Yurt dışı iştirak kazançlarının kurumlar vergisi kanunu açısından değerlendirilmesi hk.

Yurt dışı iştirak kazançlarının kurumlar vergisi kanunu
açısından değerlendirilmesi hk.
Sayı: 
38418978-125[5-16/34]-184511
Tarih: 
05/06/2017
T.C.
GELİR İDARESİ BAŞKANLIĞI
ANKARA VERGİ DAİRESİ BAŞKANLIĞI
(Mükellef Hizmetleri Gelir Vergileri Grup Müdürlüğü)
 
   
Sayı : 38418978-125[5-16/34]-184511 05.06.2017
Konu : Yurt dışı iştirak kazançlarının  
kurumlar vergisi kanunu açısından
değerlendirilmesi
 
İlgi :12/12/2016 evrak kayıt tarihli özelge talep formunuz.
 
İlgide kayıtlı özelge talep formunda; şirketinizin …….. Vergi Dairesi Müdürlüğünün …………..
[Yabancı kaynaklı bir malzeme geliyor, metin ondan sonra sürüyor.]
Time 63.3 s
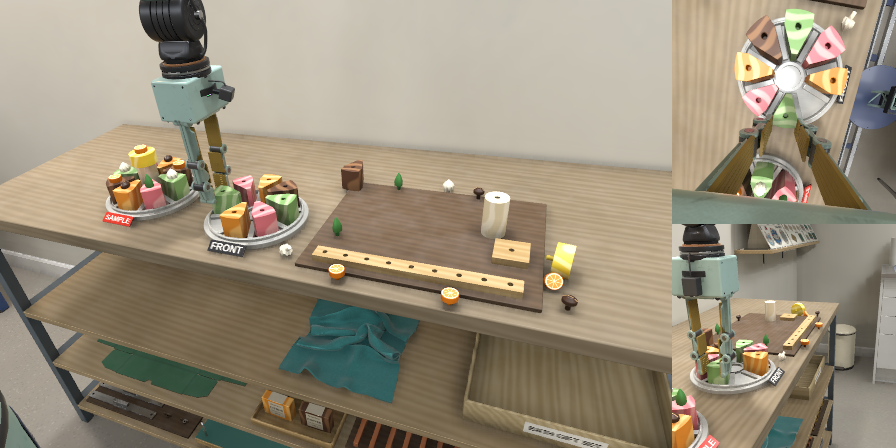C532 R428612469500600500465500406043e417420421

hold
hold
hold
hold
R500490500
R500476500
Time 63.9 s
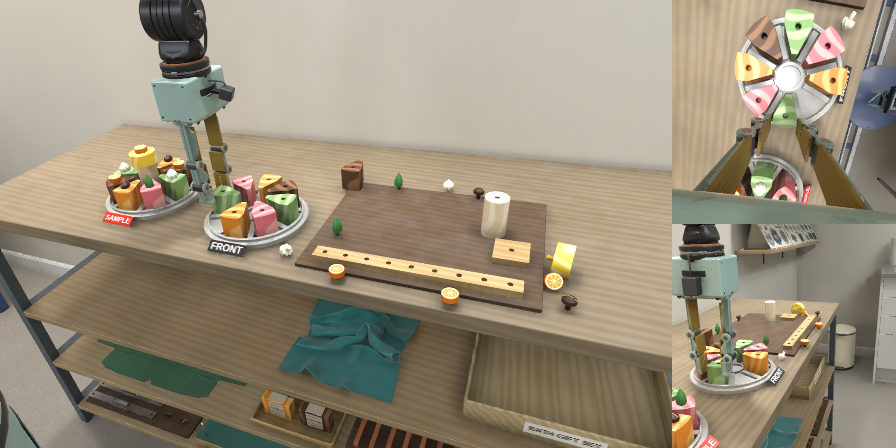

vergi kimlik numaralı mükellefi olduğu, 2013 yılından itibaren hisselerinin tamamına sahip olduğu
İngiltere'nin Jersey Adaları'nda kurulu dört ayrı (……………………….) bağlı ortaklığının bulunduğu,
söz konusu bağlı ortaklıkların Irak Cumhuriyeti'nde Irak Hükümeti ile yapılan anlaşmalar
çerçevesinde Irak Hükümetine ait petrol üretim sahalarının üretim potansiyelinin artırılmasına
yönelik hizmet veren şubelerinin bulunduğu, bağlı ortaklıkların şubeleri vasıtasıyla Irak
Cumhuriyeti'nde yürüttükleri faaliyetlerinden doğan kazançlarının Irak Cumhuriyeti vergi kanunları
çerçevesinde %35 oranında kurumlar vergisine tabi tutulduğu belirterek, söz konusu bağlı
ortaklıklardan  elde  ettiğiniz  kazançların  yurt  dışı  iştirak  kazancı  olarak  değerlendirilip
değerlendirilemeyeceği hususunda Başkanlığımız görüşü talep edilmektedir.
 
5520 sayılı Kurumlar Vergisi Kanununun 1 inci maddesinde kurumlar vergisine tabi kurumlar
sayılmış olup aynı Kanunun 3 üncü maddesinin birinci fıkrasında da bu kurumlardan kanuni veya iş
merkezi Türkiye'de bulunanların tam mükellef olarak gerek Türkiye içinde gerekse Türkiye dışında
elde ettikleri kazançlarının tamamı üzerinden vergilendirilecekleri hükmüne yer verilmiştir.
 
Kurumlar Vergisi Kanununun "İstisnalar" başlıklı 5 inci maddesinin birinci fıkrasının (b)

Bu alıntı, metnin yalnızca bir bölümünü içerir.